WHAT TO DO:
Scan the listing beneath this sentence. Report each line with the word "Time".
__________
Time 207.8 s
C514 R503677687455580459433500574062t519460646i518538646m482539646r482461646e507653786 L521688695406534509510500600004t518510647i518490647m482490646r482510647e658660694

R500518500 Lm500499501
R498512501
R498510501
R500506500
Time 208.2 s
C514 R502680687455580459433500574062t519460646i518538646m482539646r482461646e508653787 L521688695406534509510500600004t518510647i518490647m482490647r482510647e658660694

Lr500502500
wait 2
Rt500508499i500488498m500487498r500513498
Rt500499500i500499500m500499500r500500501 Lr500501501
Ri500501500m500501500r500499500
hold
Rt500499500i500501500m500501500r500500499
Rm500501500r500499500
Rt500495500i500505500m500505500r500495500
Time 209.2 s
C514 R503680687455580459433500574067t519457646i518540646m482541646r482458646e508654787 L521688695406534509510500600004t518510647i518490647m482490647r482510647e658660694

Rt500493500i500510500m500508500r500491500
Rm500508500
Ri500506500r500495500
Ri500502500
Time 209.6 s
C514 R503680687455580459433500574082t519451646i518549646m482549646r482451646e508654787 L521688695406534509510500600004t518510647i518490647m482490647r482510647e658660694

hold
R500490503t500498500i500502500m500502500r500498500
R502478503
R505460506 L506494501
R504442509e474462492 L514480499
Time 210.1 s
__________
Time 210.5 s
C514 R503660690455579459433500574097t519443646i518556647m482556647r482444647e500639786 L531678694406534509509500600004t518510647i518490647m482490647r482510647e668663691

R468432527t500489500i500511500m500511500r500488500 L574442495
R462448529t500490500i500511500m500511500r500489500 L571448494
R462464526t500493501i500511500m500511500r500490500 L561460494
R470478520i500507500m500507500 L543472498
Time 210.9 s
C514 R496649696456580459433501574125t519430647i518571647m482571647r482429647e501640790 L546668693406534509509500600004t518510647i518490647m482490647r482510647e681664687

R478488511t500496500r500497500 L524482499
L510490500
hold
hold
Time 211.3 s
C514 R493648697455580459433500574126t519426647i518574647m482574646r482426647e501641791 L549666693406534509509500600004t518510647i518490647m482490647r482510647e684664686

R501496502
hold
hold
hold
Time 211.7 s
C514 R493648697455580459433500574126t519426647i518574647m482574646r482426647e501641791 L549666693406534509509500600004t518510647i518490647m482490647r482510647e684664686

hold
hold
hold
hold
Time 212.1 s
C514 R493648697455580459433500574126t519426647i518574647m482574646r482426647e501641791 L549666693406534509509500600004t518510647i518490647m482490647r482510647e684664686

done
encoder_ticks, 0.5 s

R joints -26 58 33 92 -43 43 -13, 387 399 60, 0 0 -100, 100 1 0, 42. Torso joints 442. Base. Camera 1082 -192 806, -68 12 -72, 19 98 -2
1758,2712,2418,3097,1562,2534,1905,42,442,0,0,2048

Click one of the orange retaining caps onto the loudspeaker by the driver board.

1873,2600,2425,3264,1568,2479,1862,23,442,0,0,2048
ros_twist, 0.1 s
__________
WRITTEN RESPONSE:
Time 207.8 s
Time 208.2 s
Time 209.2 s
Time 209.6 s
Time 210.1 s
Time 210.5 s
Time 210.9 s
Time 211.3 s
Time 211.7 s
Time 212.1 s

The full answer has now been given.